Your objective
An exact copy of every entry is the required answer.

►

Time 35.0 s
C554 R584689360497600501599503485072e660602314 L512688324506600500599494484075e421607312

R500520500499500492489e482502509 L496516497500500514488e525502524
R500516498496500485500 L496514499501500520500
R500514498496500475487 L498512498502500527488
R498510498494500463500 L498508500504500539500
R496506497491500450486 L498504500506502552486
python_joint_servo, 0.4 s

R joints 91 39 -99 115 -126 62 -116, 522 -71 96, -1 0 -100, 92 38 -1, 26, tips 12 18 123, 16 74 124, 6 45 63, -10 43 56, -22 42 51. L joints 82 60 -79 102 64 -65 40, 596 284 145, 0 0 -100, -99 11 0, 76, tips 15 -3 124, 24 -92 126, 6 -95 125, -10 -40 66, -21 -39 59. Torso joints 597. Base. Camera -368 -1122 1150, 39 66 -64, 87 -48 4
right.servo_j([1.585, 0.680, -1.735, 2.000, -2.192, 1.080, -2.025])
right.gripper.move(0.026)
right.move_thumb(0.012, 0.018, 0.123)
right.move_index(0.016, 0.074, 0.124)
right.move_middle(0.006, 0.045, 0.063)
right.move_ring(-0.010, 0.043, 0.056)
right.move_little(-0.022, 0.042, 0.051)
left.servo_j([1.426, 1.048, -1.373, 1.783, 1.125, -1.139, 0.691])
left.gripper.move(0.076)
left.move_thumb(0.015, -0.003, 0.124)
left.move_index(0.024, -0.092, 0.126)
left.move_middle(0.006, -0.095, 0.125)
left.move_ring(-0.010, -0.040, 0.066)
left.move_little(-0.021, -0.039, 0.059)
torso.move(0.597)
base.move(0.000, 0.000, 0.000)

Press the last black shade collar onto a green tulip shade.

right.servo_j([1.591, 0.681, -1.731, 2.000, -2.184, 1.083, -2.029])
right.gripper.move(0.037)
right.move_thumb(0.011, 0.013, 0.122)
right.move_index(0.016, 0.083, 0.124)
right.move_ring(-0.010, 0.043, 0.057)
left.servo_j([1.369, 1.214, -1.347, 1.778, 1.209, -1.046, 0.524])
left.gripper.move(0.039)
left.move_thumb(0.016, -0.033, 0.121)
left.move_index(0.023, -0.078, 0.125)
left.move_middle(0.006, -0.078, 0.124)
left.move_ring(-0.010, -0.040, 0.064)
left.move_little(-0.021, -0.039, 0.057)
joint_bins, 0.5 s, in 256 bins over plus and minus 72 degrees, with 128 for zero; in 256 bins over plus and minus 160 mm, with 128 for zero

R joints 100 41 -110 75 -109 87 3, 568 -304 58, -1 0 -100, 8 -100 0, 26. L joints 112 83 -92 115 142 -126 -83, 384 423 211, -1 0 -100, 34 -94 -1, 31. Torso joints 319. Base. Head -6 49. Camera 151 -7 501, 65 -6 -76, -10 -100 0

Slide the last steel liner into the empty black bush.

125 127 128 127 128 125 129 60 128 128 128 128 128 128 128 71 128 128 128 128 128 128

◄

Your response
Time 35.0 s
C554 R584689360497600501599503485072e660602314 L512688324506600500599494484075e421607312

R500520500499500492489e482502509 L496516497500500514488e525502524
R500516498496500485500 L496514499501500520500
R500514498496500475487 L498512498502500527488
R498510498494500463500 L498508500504500539500
R496506497491500450486 L498504500506502552486
python_joint_servo, 0.4 s

R joints 91 39 -99 115 -126 62 -116, 522 -71 96, -1 0 -100, 92 38 -1, 26, tips 12 18 123, 16 74 124, 6 45 63, -10 43 56, -22 42 51. L joints 82 60 -79 102 64 -65 40, 596 284 145, 0 0 -100, -99 11 0, 76, tips 15 -3 124, 24 -92 126, 6 -95 125, -10 -40 66, -21 -39 59. Torso joints 597. Base. Camera -368 -1122 1150, 39 66 -64, 87 -48 4
right.servo_j([1.585, 0.680, -1.735, 2.000, -2.192, 1.080, -2.025])
right.gripper.move(0.026)
right.move_thumb(0.012, 0.018, 0.123)
right.move_index(0.016, 0.074, 0.124)
right.move_middle(0.006, 0.045, 0.063)
right.move_ring(-0.010, 0.043, 0.056)
right.move_little(-0.022, 0.042, 0.051)
left.servo_j([1.426, 1.048, -1.373, 1.783, 1.125, -1.139, 0.691])
left.gripper.move(0.076)
left.move_thumb(0.015, -0.003, 0.124)
left.move_index(0.024, -0.092, 0.126)
left.move_middle(0.006, -0.095, 0.125)
left.move_ring(-0.010, -0.040, 0.066)
left.move_little(-0.021, -0.039, 0.059)
torso.move(0.597)
base.move(0.000, 0.000, 0.000)

Press the last black shade collar onto a green tulip shade.

right.servo_j([1.591, 0.681, -1.731, 2.000, -2.184, 1.083, -2.029])
right.gripper.move(0.037)
right.move_thumb(0.011, 0.013, 0.122)
right.move_index(0.016, 0.083, 0.124)
right.move_ring(-0.010, 0.043, 0.057)
left.servo_j([1.369, 1.214, -1.347, 1.778, 1.209, -1.046, 0.524])
left.gripper.move(0.039)
left.move_thumb(0.016, -0.033, 0.121)
left.move_index(0.023, -0.078, 0.125)
left.move_middle(0.006, -0.078, 0.124)
left.move_ring(-0.010, -0.040, 0.064)
left.move_little(-0.021, -0.039, 0.057)
joint_bins, 0.5 s, in 256 bins over plus and minus 72 degrees, with 128 for zero; in 256 bins over plus and minus 160 mm, with 128 for zero

R joints 100 41 -110 75 -109 87 3, 568 -304 58, -1 0 -100, 8 -100 0, 26. L joints 112 83 -92 115 142 -126 -83, 384 423 211, -1 0 -100, 34 -94 -1, 31. Torso joints 319. Base. Head -6 49. Camera 151 -7 501, 65 -6 -76, -10 -100 0

Slide the last steel liner into the empty black bush.

125 127 128 127 128 125 129 60 128 128 128 128 128 128 128 71 128 128 128 128 128 128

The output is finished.